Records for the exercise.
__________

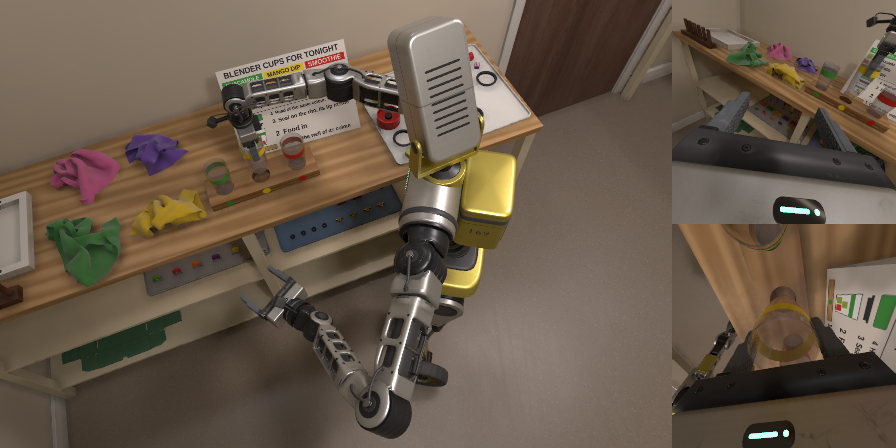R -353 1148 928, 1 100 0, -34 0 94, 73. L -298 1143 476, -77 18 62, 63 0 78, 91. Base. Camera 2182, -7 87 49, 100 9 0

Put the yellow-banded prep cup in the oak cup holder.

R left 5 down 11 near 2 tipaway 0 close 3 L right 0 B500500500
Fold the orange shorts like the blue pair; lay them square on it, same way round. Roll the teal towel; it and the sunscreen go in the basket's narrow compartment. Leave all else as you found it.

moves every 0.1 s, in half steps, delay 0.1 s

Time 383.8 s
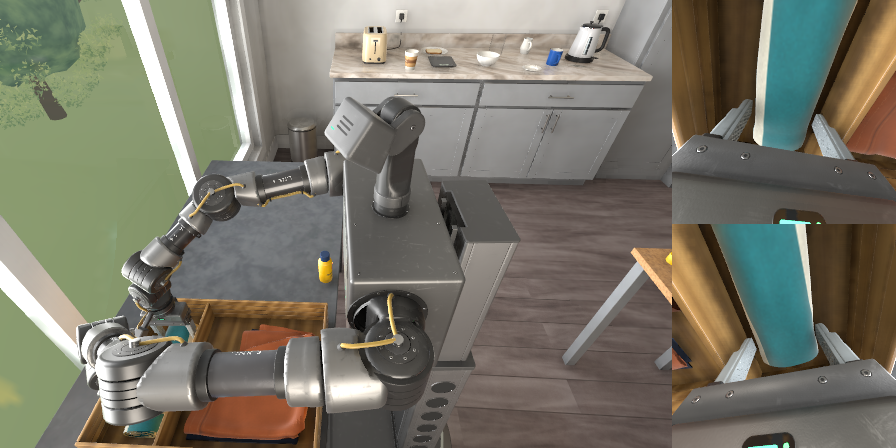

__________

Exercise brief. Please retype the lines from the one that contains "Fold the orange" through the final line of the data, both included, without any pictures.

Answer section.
Fold the orange shorts like the blue pair; lay them square on it, same way round. Roll the teal towel; it and the sunscreen go in the basket's narrow compartment. Leave all else as you found it.

moves every 0.1 s, in half steps, delay 0.1 s

Time 383.8 s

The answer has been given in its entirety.